How Much Space Does MongoDB Take in RAM?
MongoDB is a non-relational database that is built for developers to quickly build internet and business applications. It scales horizontally to handle high data loads.
Each document in a MongoDB collection takes up some space on disk as it grows. It also stores a bit of extra space as padding, if it has not outgrown its original space allocation.
Memory
The amount of memory that MongoDB tries to keep in RAM depends on the structure of your data. It also depends on whether you use SQLite or WiredTiger as the storage engine.
WiredTiger uses memory mapped files and the operating system cache. This makes it less likely that the database will need to swap pages to and from disk. But it also means that there will be a larger hole in the memory that can’t be reused by MongoDB.
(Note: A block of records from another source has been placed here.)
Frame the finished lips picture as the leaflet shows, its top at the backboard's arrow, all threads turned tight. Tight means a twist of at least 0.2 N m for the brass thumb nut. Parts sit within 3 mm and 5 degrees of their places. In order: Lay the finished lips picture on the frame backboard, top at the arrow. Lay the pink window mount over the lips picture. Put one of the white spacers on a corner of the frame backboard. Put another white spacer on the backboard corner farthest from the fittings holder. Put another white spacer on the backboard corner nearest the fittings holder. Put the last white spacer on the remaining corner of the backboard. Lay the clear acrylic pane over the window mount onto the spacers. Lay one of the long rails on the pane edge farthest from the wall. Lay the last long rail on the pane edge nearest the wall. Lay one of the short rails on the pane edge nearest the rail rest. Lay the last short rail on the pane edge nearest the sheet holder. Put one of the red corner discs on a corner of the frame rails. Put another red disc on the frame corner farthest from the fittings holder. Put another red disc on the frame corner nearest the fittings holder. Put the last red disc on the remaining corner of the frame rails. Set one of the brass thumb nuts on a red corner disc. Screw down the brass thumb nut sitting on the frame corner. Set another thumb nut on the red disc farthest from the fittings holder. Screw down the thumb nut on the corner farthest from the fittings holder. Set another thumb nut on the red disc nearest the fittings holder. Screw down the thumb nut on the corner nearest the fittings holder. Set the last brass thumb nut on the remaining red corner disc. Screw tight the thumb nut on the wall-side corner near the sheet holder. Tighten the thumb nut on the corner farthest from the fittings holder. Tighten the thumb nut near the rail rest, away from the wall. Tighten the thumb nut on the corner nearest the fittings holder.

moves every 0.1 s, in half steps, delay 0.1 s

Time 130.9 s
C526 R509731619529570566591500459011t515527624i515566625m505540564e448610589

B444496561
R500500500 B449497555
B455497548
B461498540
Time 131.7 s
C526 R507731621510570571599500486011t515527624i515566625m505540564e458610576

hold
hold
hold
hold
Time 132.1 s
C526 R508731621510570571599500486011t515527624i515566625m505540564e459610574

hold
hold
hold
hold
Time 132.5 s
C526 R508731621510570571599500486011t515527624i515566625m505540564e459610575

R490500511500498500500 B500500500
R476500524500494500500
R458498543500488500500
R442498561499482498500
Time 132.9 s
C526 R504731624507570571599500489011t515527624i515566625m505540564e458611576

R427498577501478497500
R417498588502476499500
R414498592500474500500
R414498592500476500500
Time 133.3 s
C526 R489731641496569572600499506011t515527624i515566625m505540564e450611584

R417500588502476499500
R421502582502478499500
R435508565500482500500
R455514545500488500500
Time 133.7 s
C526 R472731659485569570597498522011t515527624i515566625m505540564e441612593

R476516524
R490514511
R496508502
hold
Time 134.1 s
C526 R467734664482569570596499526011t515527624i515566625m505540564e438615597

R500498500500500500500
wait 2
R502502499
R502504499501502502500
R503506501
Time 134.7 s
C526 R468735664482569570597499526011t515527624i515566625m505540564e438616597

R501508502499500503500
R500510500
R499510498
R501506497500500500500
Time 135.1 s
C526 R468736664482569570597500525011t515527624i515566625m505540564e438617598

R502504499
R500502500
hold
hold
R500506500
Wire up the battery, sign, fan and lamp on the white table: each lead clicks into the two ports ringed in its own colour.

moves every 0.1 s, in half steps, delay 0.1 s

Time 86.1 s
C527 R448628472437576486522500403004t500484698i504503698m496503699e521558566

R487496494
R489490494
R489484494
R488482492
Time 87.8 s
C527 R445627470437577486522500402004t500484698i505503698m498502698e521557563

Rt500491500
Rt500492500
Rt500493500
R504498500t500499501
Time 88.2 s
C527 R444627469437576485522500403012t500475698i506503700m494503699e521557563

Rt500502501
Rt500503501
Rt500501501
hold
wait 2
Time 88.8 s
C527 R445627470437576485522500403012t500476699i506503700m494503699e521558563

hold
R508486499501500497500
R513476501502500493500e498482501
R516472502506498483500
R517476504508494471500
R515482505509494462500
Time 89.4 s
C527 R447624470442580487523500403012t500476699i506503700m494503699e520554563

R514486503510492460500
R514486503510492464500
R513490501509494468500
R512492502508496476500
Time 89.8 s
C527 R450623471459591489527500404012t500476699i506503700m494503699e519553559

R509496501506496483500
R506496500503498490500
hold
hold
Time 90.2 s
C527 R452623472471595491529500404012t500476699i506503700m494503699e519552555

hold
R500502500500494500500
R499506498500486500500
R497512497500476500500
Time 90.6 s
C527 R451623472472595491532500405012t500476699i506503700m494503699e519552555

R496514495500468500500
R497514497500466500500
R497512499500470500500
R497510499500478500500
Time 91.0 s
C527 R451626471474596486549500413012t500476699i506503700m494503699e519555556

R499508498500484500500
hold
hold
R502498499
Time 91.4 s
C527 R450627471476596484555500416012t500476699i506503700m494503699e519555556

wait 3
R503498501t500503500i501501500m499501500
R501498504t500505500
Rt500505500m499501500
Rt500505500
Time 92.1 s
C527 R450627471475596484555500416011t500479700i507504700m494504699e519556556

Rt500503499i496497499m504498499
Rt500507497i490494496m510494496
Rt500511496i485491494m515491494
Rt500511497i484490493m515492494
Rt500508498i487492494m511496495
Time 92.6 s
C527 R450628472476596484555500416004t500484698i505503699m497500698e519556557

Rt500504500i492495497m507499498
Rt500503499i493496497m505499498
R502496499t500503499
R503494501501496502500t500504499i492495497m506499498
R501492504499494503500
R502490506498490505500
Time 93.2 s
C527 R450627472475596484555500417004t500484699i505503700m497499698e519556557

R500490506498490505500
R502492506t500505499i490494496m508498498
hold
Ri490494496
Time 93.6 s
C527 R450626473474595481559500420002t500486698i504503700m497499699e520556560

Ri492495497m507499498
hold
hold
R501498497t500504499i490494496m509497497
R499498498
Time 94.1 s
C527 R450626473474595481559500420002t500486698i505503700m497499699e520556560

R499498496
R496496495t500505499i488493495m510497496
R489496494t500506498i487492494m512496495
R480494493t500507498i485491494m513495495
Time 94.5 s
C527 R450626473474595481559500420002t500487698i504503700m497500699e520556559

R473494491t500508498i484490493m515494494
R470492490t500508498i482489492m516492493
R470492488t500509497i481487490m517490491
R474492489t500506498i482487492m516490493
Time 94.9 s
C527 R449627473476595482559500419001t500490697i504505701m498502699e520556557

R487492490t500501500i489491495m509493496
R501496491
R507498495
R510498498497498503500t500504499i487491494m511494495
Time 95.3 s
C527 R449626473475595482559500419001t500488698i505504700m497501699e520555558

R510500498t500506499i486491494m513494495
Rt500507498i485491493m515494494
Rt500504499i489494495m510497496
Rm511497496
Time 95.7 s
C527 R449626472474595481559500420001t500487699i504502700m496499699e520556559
For this reason, it is important to design your application so that the “Working Set” fits in RAM. If it doesn’t, you may experience performance penalties as the operating system needs to swap one part of the Working Set to and from disk. This also applies if you are using a large amount of secondary indexes. There are MongoDB admin commands that can be run to shrink or defragment the data files and indexes. However, these will require an additional disk space up to 2GB during the compaction process.
Disk
The disk performance of MongoDB is impacted by the number and size of data files. This is especially important in environments with a large working set that exceeds available memory.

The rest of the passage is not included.